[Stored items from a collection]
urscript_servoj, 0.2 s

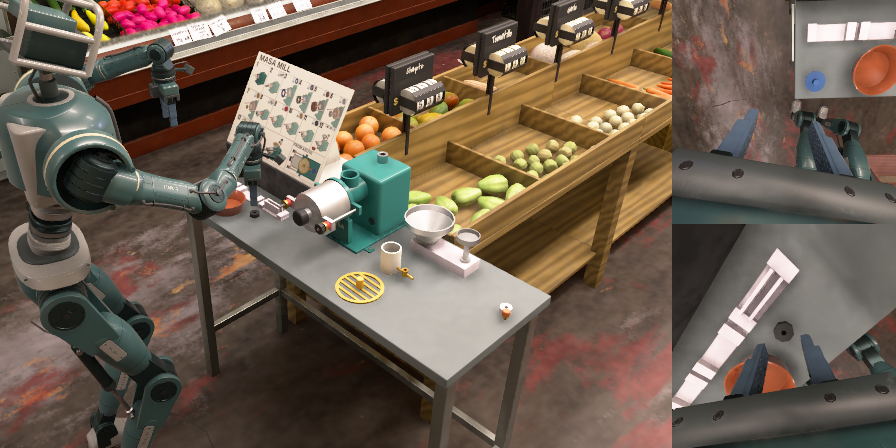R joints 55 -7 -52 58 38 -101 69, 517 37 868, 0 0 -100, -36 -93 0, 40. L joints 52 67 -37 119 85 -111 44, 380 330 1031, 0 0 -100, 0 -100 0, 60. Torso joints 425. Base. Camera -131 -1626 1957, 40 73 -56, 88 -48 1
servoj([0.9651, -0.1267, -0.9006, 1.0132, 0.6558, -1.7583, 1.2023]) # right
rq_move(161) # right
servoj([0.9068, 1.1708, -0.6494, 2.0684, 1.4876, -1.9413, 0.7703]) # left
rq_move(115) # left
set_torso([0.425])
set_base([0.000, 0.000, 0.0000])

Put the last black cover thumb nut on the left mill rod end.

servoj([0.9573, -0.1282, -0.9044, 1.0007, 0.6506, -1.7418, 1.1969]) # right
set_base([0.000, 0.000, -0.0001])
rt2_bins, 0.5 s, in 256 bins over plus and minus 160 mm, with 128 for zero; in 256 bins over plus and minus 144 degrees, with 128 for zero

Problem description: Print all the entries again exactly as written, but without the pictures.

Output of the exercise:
urscript_servoj, 0.2 s

R joints 55 -7 -52 58 38 -101 69, 517 37 868, 0 0 -100, -36 -93 0, 40. L joints 52 67 -37 119 85 -111 44, 380 330 1031, 0 0 -100, 0 -100 0, 60. Torso joints 425. Base. Camera -131 -1626 1957, 40 73 -56, 88 -48 1
servoj([0.9651, -0.1267, -0.9006, 1.0132, 0.6558, -1.7583, 1.2023]) # right
rq_move(161) # right
servoj([0.9068, 1.1708, -0.6494, 2.0684, 1.4876, -1.9413, 0.7703]) # left
rq_move(115) # left
set_torso([0.425])
set_base([0.000, 0.000, 0.0000])

Put the last black cover thumb nut on the left mill rod end.

servoj([0.9573, -0.1282, -0.9044, 1.0007, 0.6506, -1.7418, 1.1969]) # right
set_base([0.000, 0.000, -0.0001])
rt2_bins, 0.5 s, in 256 bins over plus and minus 160 mm, with 128 for zero; in 256 bins over plus and minus 144 degrees, with 128 for zero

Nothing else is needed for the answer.